H.P.ラヴクラフトと彼の仲間たちが創作したSFホラー作品群「クトゥルフ神話」。最近はテレビやソーシャルゲームでも取り上げられ、知名度が上がっています。
しかし、どの作品から読めばいいか分からない人も多いのでは? 今回は、H.P.ラヴクラフトが綴ったクトゥルフ神話作品の中から、代表的な物語5篇を10行くらいで一気にご紹介します。
目次
まずはここから! 海に沈んだ恐怖が目覚める『クトゥルフの呼び声』
1928年発表の『クトゥルフの呼び声』(The Call of Cthulhu)は、海に沈んだ超古代遺跡に眠る「クトゥルフ」をめぐる物語です。
古代碑文研究の権威であり言語学者のエインジェル教授が急死し、その相続人となったサーストンは、教授の遺品から書類箱を発見します。書類箱には新聞記事の切り抜きと、「クトゥルフ教団」という題の草稿、そして蛸と竜と人間を掛け合わせたような怪物が描かれた粘土板が入っていました。
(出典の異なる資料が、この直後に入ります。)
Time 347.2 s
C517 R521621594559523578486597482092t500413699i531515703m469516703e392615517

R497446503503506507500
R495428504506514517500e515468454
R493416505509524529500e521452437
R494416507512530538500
教授の草稿によれば、ある芸術家の青年が夢に着想を得てこの粘土板を作成したのだそう。夢の内容を熱心に教授に語った芸術家は、ある日突然錯乱し、正気に戻ると夢のことをすべて忘れてしまっていました。
さらに草稿には、教授が学会で出会った奇怪な黒い小像と、それをカルト教団から押収した警察官の談話が綴られます。そのときカルト教団員が供述したのは「大いなる古きものども」と呼ばれる神々と、神々の司祭たるクトゥルフの存在。
調査を進めるサーストンは、やがて一連の出来事をつなぐ恐るべき真実に気づき……
TRPGのタイトルにもなっている『クトゥルフの呼び声』は、壮大なスケールが垣間見られるクトゥルフ神話の代表的な物語です。
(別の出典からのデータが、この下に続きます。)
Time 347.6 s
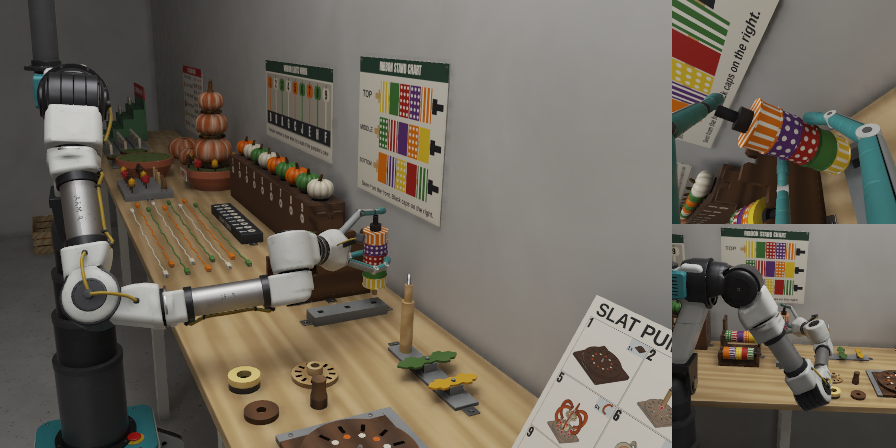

あの人気キャラも登場! 異形が住む呪われた街『インスマウスの影』
1931年作の『インスマウスの影』(The Shadow Over Innsmouth)は『ラヴクラフト全集』(大西尹明 訳)1巻の冒頭に収録されていますので、読んだことのある人も多いのではないでしょうか。
語り手の青年は、旅行で母方の家系の出身地である街アーカムへ向かうところ。旅費を節約したい彼は、インスマウスという港町を通るバスを教えてもらいます。インスマウスには奇怪な噂があって近隣から忌み嫌われていると聞き、好奇心をおぼえた青年は途中下車することに。
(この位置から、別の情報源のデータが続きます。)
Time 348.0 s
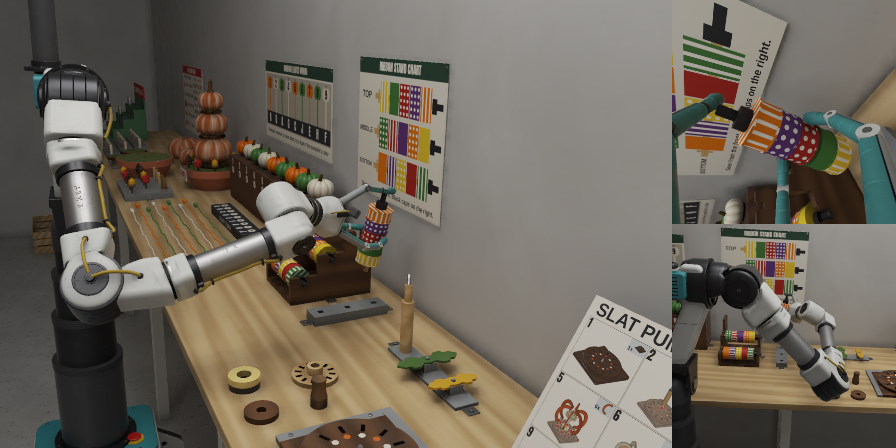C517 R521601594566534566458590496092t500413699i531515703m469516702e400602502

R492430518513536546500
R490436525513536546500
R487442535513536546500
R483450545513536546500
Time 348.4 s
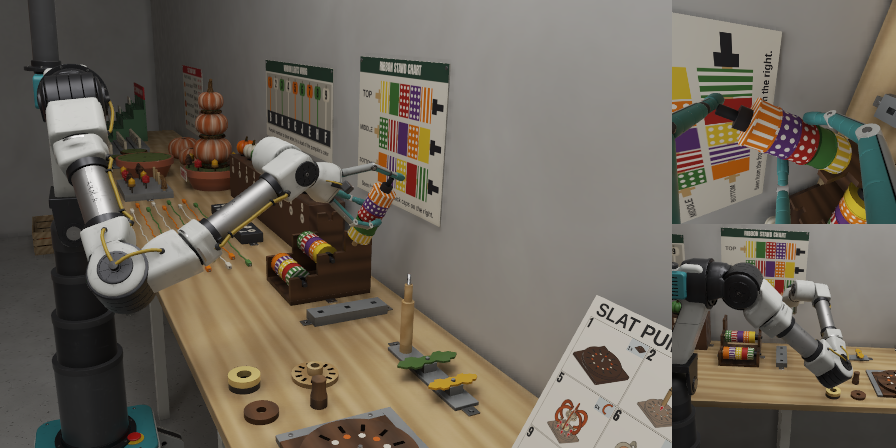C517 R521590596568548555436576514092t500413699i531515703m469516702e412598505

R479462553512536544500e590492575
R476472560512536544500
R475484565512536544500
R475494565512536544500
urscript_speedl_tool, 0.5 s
インスマウスの街は荒廃し、住民は皆まばたきをしない目をした異様な外見をしていました。
語り手の青年は地元の老人から、インスマウスの街と「古きものども」のおぞましい物語を聞かされます。早々に街を出ようとする青年ですが、バスの故障を告げられ宿泊を余儀なくされてしまいます。
深夜、青年の泊まった部屋にインスマウスの住民が殺到し、彼は住民に追い回されて街を逃げ惑うことに。そして逃走の途中、魚類の頭を持ち体に鱗が生えた異形の生物が街の通りを埋め尽くす様子を目撃します。
青年はからくも街から逃げ出しますが、アーカムで自身の家系に関する資料を手に入れた彼は、あることを知るのです――
活劇要素もあり、クトゥルフ神話の特徴のひとつ「遺伝の恐怖」が味わえる『インスマウスの影』は、初めて読むにも相応しい一篇といえるでしょう。
ラヴクラフトから後輩作家への愛が溢れる『闇の跳梁者』
『闇の跳梁者』(『闇にさまようもの』)は、一風変わった成り立ちの作品です。
怪奇作家ロバート・ブロックが、ラヴクラフトをモデルにした作家を自作に登場させ殺害する許可を求めてきたため、ラヴクラフトは快諾。そうして書かれたブロックの『妖蛆の秘密』(Mysteries of the Worm)に対するラヴクラフトからの返礼が『闇の跳梁者』(The Haunter of the Dark)なのです。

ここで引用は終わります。